IBM 15 User Manual

Understanding Data Mining

Classification nodes

The Auto Classifier node creates and compares a number of different models for

binary outcomes (yes or no, churn or do not churn, and so on), allowing you to
choose the best approach for a given analysis. A number of modeling algorithms are
supported, making it possible to select the methods you want to use, the specific

options for each, and the criteria for comparing the results. The node generates a set
of models based on the specified options and ranks the best candidates according to

the criteria you specify.

The Auto Numeric node estimates and compares models for continuous numeric
range outcomes using a number of different methods. The node works in the same
manner as the Auto Classifier node, allowing you to choose the algorithms to use

and to experiment with multiple combinations of options in a single modeling pass.
Supported algorithms include neural networks, C&R Tree, CHAID, linear regression,
generalized linear regression, and support vector machines (SVM).

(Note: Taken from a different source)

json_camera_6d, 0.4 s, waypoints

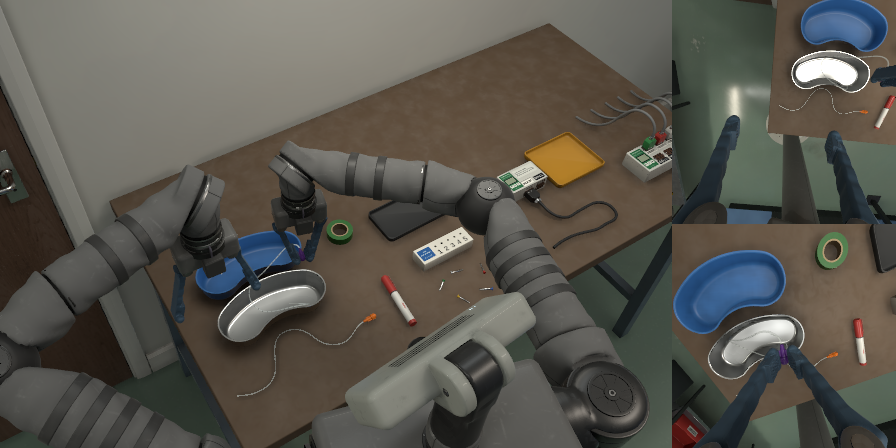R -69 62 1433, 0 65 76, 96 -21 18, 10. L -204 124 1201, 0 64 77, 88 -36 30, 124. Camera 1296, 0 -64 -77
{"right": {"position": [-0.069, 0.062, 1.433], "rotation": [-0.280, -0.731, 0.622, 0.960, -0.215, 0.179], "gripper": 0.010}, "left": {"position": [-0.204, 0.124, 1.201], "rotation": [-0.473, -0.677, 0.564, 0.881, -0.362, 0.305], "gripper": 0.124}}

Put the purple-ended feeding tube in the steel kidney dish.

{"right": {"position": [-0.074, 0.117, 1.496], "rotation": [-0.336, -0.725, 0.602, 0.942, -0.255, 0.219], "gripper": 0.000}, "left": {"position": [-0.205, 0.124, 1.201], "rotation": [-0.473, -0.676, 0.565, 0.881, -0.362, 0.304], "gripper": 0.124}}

Models can be
compared based on correlation, relative error, or number of variables used.

The Classification and Regression (C&R) Tree node generates a decision tree that

allows you to predict or classify future observations. The method uses recursive
partitioning to split the training records into segments by minimizing the impurity
at each step, where a node in the tree is considered “pure” if 100% of cases in the
node fall into a specific category of the target field. Target and input fields can

be numeric ranges or categorical (nominal, ordinal, or flags); all splits are binary

(only two subgroups).

The QUEST node provides a binary classification method for building decision trees,

designed to reduce the processing time required for large C&R Tree analyses while
also reducing the tendency found in classification tree methods to favor inputs that

allow more splits. Input fields can be numeric ranges (continuous), but the target field

must be categorical. All splits are binary.

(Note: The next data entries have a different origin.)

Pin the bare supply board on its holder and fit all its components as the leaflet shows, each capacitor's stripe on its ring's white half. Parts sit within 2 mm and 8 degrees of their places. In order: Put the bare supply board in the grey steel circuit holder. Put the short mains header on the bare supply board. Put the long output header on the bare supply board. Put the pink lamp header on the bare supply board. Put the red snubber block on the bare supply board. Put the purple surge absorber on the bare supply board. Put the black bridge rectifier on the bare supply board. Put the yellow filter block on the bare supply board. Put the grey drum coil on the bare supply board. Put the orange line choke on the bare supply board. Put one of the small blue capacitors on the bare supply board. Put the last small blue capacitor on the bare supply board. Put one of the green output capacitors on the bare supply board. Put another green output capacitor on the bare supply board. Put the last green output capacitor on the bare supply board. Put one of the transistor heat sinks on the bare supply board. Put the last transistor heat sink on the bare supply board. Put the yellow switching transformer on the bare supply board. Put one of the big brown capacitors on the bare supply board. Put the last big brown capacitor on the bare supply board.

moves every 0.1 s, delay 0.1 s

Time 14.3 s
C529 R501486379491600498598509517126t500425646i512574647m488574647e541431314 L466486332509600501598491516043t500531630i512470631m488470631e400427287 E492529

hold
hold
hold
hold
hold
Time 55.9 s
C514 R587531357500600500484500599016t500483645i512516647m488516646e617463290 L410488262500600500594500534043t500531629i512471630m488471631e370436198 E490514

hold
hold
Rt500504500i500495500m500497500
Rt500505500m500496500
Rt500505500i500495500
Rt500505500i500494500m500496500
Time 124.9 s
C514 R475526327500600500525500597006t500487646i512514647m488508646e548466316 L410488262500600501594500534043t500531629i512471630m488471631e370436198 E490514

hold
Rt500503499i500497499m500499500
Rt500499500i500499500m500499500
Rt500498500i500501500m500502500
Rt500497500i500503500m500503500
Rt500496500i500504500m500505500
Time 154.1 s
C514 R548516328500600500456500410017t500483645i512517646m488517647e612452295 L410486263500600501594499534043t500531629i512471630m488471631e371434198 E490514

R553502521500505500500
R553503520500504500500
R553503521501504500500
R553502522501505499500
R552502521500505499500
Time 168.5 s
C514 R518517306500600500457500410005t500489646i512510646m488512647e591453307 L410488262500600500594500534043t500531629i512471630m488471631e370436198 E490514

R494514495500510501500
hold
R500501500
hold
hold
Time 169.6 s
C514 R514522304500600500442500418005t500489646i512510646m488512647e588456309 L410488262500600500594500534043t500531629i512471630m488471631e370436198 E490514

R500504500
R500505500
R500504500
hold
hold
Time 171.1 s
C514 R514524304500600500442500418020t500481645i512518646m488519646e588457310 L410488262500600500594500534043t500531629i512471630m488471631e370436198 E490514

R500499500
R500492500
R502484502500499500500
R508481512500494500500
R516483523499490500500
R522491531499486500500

The CHAID node generates decision trees using chi-square statistics to identify
optimal splits. Unlike the C&R Tree and QUEST nodes, CHAID can generate
nonbinary trees, meaning that some splits have more than two branches. Target and
input fields can be numeric range (continuous) or categorical. Exhaustive CHAID is

a modification of CHAID that does a more thorough job of examining all possible

splits but takes longer to compute.

The C5.0 node builds either a decision tree or a rule set. The model works by splitting
the sample based on the field that provides the maximum information gain at each

level. The target field must be categorical. Multiple splits into more than two

subgroups are allowed.

The Decision List node identifies subgroups, or segments, that show a higher or lower

likelihood of a given binary outcome relative to the overall population. For example,
you might look for customers who are unlikely to churn or are most likely to respond
favorably to a campaign. You can incorporate your business knowledge into the
model by adding your own custom segments and previewing alternative models side
by side to compare the results. Decision List models consist of a list of rules in which
each rule has a condition and an outcome. Rules are applied in order, and the first rule

that matches determines the outcome.

Linear regression models predict a continuous target based on linear relationships
between the target and one or more predictors.